When Carnegie Mellon researchers had the idea to put together a survey asking the general public about their coronavirus symptoms, the scientists knew they needed to collect millions of data points to learn anything meaningful.
So they asked Facebook, which has a public team that specializes in using analytics for humanitarian causes called “Data for Good,” for its help.
The survey, which went live to Facebook’s billions of users about six months ago, has so far collected data from more than 30 million people around the world.
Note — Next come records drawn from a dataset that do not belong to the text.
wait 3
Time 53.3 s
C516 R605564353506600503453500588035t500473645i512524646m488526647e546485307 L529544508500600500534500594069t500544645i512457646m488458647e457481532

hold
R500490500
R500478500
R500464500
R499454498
The survey asks whether they tested positive for the virus, if they wear masks and practice socially distancing as well as if they’re currently experiencing symptoms. Respondents also share data about their demographics, like their age, as well as their mental health status and preexisting medical conditions.
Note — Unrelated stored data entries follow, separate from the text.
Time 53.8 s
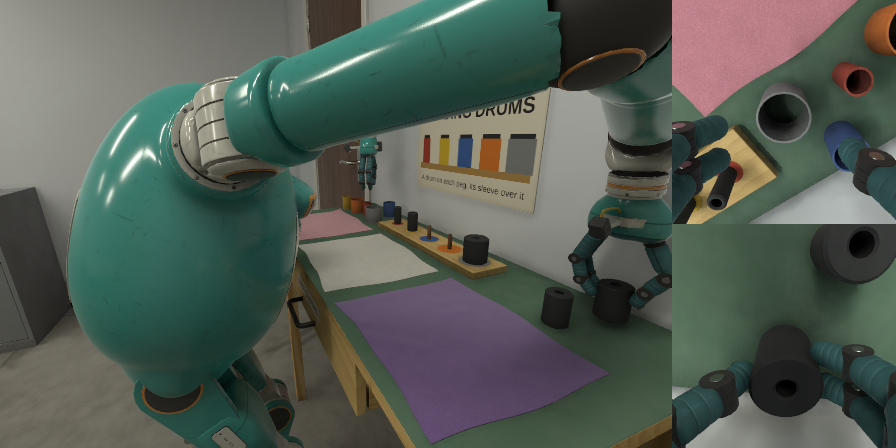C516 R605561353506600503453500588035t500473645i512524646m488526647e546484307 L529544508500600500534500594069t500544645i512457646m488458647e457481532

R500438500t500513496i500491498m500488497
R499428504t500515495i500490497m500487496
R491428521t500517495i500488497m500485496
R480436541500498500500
More than 1.5 million people fill out the survey each week.To preserve privacy, Facebook said it doesn’t have direct access to the responses. Carnegie Mellon has now published aggregated data through its COVIDcast API, as well as real-time visualizations.
But there’s still a few big questions to be answered: Will this data be truly useful? And can it predict the next outbreak of Covid-19 before it happens?
To find out, a group of epidemiologists and infectious disease experts from Carnegie Mellon, the University of Maryland, the Duke Margolis Center for Health Policy and Resolve to Save Lives, a nonprofit headed up by former CDC director Tom Frieden, have launched a challenge that’s open to any data scientist or researcher. With prize money funded by Facebook, the ultimate goal is to see if the dataset can be used to help find the next Covid-19 surge so public health officials can deploy scarce resources accordingly.
“It’s a wealth of information I’ve been stunned isn’t in broader use,” Dr. Farzad Mostashari, the former national coordinator for health information technology at the Department of Health and Human Services, said in a phone interview. He also helped create the challenge. “If it’s better understood, this could be a big step forward.”
Once submissions are received — the first deadline is Sept. 29 — a scientific committee of epidemiologists and data scientists will review them. Mostashari, Boston Children’s Hospital’s John Brownstein and Alex Reinhart, an assistant teaching professor in statistics and data science at Carnegie Mellon, are on the committee, along with about a dozen others working on the frontlines of the pandemic.
The idea of using consumer technology tools like Facebook and Google to collect information about disease is nothing new.
In the mid-2000s, a group of epidemiologists, including Brownstein, started working with tech companies to figure out whether their data could be used to advance public health programs. That resulted in projects like Google Flu Trends, started in 2008, which aimed to use search trends to figure out the prevalence of influenza in specific regions.
Google Flu Trends wasn’t a huge success story in the end, in part because Google learned too late that these datasets needed to be combined with information collected by public health agencies like the CDC. It folded in the summer of 2015.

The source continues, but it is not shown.